Nous avons vu que les contenants pharmaceutiques ont été constitués de pots ou objets en faïence mais aussi en bois ou encore en porcelaine. Mais une partie importante de ces contenants ont été (et sont toujours) en verre. Il s’agit de verre transparent, d’opaline, de verre coloré ou encore peint en surface. L’opaline, un mélange de silicie, potasse, plomb et cendre d’os ou de corne, avait pour but de concurrencer l’aspect de la porcelaine mais aussi de protéger les produits des effets néfastes de la lumière qui pouvait les dégrader. Cet usage du verre en pharmacie est attesté dès l’Antiquité, sous forme de récipients nommés Ampullae. Les flacons à collyre avec inscription du prescripteur et du médicament sont très nombreux. Les onguents, les remèdes à l’état sirupeux étaient conservés dans des bocaux en verre commun à large ouverture, ourlée d’un fort cordon de verre rapporté pour fortifier le col et faciliter le bouchage. Pline l’Ancien recommande de conserver dans des vases de verre l’urine de sanglier, qu’il vante dans le traitement des douleurs d’oreilles.
Nous allons nous concentrer ici sur la période du XVIe siècle au début du XXe.
La verrerie pharmaceutique au XVIe siècle
Vers 1518, deux verreries existaient en Argonne, près de Paris, à Chatrice et Bois Japin. A partir du XVIe siècle, on fait la distinction entre bouteille (qui a un bouchon) et flacon (système à vis). On distingue différent type de bouteilles : cylindriques, comme à Lons le Saulnier ; carrées, surtout dans les pays germaniques ; renflées, en carafe, comme à Salins-les-Bains. Dans l’inventaire de la boutique de Jehan de Caux, maître apothicaire à Bordeaux au XVIe siècle, on trouve « plus de trente neuf fioles de verre, plus treize pots de verres servans à tenir pouldres cordiales et trochisques, plus un pot de verre bleu couvert d’estaing servans à mettre les eaux dans la boutique… ».
La verrerie pharmaceutique au XVIIe siècle.
Au XVIIe siècle, le verre joue un grand rôle dans la conservation des médicaments. L’importance du flaconnage s’accroît. Dès 1647, on trouve en Normandie des « verryers bouteillers » qui travaillent beaucoup grâce au développement du commerce des eaux minérales. les verriers lyonnais livraient, dès 1779, des bouteilles pour le transport des eaux de Vichy à Paris. Le verre sert alors à la confection de bouteilles, mais aussi de pots et même de boites. Dans les gravures d’Abraham Bosse, au début du siècle, on retrouve surtout le flacon à quatre pans, appelé « Allemand ». Cette forme de récipient se développa en effet particulièrement en Allemagne et en Europe de l’Est où ces flacons seront peu à peu ornés de motifs à l’or et à l’émail. Le verre émaillé était très apprécié dans ces régions. Dès la deuxième moitié du XVIIe siècle, les apothicaires adoptent largement le verre pour le conditionnement des médicaments. Le vinaigre de Maille est vendu en flacon carré et le Fer-tisane de Clérambourg en tube cylindrique.
Le bouchon de « crystal » est déjà très utilisé. Certains flacons étaient de grande contenance : « l’eau de Montpellier » était vendue en bouteille d’une pinte (0.93 litre à Paris).

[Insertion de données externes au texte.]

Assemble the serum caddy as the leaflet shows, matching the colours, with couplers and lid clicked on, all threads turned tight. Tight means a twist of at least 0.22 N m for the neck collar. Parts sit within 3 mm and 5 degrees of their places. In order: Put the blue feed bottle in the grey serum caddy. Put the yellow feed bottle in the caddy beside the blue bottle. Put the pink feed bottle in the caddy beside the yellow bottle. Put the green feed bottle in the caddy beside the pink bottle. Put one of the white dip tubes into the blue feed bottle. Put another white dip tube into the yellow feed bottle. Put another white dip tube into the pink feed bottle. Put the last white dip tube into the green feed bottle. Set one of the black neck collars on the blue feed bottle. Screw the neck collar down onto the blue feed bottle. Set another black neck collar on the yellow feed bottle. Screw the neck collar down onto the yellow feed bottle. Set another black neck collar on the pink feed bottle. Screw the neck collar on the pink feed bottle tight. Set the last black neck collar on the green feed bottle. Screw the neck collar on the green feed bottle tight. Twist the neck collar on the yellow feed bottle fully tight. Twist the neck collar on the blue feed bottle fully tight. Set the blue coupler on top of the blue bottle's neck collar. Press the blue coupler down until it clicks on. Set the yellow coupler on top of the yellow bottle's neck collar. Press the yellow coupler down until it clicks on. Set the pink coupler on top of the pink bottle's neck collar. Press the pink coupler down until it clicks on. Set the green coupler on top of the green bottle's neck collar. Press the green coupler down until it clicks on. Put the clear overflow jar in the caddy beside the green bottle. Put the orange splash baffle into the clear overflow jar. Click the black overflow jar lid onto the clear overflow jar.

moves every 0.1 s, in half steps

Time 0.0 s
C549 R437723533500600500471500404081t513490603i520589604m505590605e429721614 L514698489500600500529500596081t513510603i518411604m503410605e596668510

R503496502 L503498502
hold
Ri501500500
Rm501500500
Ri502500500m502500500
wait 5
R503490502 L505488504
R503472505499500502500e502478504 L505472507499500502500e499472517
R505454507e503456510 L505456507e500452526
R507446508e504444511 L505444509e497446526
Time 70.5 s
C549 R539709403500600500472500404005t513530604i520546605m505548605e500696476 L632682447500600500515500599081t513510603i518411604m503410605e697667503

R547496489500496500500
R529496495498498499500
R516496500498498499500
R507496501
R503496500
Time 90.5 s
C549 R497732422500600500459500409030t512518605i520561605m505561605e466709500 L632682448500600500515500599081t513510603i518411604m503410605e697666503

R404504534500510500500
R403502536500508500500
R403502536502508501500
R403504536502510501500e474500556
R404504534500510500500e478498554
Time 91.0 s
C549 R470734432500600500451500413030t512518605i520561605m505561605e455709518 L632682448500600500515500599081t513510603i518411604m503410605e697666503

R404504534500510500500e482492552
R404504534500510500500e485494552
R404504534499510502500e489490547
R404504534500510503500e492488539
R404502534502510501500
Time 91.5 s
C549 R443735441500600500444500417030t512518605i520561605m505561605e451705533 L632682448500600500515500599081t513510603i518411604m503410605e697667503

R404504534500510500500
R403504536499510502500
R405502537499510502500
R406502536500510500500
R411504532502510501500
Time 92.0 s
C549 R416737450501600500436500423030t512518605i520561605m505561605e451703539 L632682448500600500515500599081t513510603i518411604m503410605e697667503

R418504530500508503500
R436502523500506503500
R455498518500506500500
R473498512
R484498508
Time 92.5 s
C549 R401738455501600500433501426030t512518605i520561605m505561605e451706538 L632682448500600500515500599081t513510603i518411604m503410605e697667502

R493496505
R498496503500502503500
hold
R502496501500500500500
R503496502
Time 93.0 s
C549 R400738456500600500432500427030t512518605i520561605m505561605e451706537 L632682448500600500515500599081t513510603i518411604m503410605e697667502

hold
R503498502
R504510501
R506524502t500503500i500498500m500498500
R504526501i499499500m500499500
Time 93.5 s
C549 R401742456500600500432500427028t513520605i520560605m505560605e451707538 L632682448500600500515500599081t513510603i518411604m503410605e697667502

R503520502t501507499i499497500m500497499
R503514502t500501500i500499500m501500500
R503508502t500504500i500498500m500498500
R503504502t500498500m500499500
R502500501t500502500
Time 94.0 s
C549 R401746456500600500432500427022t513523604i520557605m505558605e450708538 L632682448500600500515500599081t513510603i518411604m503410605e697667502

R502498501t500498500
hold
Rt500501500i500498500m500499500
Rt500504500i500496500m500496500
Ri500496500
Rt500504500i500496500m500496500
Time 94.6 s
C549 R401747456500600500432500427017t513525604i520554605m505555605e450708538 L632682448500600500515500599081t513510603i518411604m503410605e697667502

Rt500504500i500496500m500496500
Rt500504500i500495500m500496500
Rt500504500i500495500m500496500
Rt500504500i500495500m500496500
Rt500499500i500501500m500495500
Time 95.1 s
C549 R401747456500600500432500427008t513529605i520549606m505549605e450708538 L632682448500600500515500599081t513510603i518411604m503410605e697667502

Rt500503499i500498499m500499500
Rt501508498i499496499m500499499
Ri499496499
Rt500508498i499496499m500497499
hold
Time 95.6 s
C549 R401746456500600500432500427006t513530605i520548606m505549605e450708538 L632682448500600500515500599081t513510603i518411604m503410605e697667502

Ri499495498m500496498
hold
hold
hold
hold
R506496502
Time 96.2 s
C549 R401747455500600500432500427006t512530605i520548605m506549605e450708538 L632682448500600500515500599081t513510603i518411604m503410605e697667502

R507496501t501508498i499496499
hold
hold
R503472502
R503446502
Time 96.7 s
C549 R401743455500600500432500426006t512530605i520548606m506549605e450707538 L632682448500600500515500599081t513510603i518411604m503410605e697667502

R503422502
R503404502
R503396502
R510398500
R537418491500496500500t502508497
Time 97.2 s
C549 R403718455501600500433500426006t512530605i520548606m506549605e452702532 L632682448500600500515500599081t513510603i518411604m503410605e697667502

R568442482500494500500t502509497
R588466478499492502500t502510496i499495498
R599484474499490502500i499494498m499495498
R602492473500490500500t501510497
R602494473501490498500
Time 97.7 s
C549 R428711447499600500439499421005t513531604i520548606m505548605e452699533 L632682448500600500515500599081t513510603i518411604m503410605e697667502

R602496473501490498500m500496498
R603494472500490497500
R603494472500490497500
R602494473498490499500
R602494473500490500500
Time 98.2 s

Voici ce que dit Jean de Renou en 1610 : « Les bouteilles qui sont assez cognuïs d’un chacun, sont de terre ou de verre ; on se sert d’icelles pour tenir les eaux distillées, lesquelles on doit loger en la partie la plus basse de la boutique, tant en raison de leur pesanteur naturelle, que parce qui s’en faict ordinairement grande quantité, mais advenant l’hyver, il faut les tenir en la cave de peur qu’elles en viennent à geler, et à estre par conséquent inutiles en médecine ».
Au XVIIe siècle, les fioles ne sont pas vendues. En général, le garçon se rendait chez le client afin de les remplir.
La verrerie pharmaceutique au XVIIIe siècle.
C’est avec ce siècle qu’est découverte la fabrication du cristal en purifiant les cendres et en ajoutant du plomb (29.6% d’oxyde de plomb dans le cristal classique). Au cours du XVIIIe siècle, les privilèges des verriers sont peu à peu abolis, ils sont fortement taxés, surtout en Normandie. Ainsi, alors que leur nombre n’avait cessé d’augmenter au cours des siècles précédents, les petites verreries ont disparu au fil des années, et il n’en subsistait que 54 contre 168 au Moyen-âge, chiffre qui diminua encore jusqu’en 1789.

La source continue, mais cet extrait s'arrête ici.